Credit: Kazan Federal University

An international group of researchers has discovered that the most ancient dinosaurs’ ancestors were quadrupedal.

Dinosaurs emerged in Triassic, a geological period of the Mesozoic era which started 252 Mya. It was then that archosaurs split into two evolutionary branches—bird-like and crocodile-like. Dinosaurs’ closest ancestors were at the base of the bird branch. Many scientists have pictured them in as somewhat chicken-like, bipedal, quite quick and agile in comparison with crocodiles. By slowly evolving their forelimbs into wings, they finally became birds. However, this logical construct was recently upended by the research group, which found a new candidate for an early dinosaur predecessor: Teleocrater rhadinus, whose bone fragments were discovered in Tanzania in the 1930s.

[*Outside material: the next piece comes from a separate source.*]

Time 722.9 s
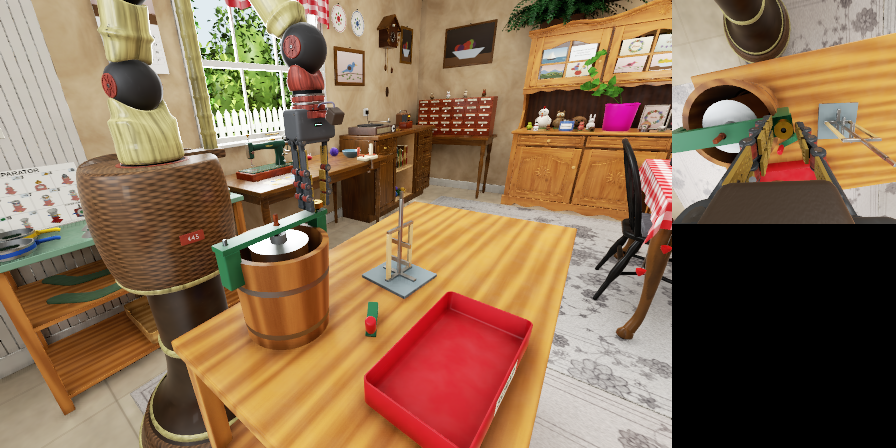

Teleocrater was for a long time in a systematic limbo because researchers couldn’t exactly place it on the ancient reptilians’ evolutionary tree. Eighty-two years later, though, new fossils were found. In particular, fragments of tibiotarsus, which shed light on Teleocrater’s anatomical features—both those of bird-like archosaurs and crocodilians. It was approximately three meters long, with long neck and tail, and moved on four crocodile-like limbs, contradicting the earlier hypotheses of paleontologists.

Sterling Nesbitt, assistant professor at Virginia Tech, said that this discovery dramatically changed the current picture of early dinosaur evolution. Judith Skog, program director at the National Science Foundation, added that the research makes everyone rethink their ideas about dinosaur ancestry. The work first appeared in Nature.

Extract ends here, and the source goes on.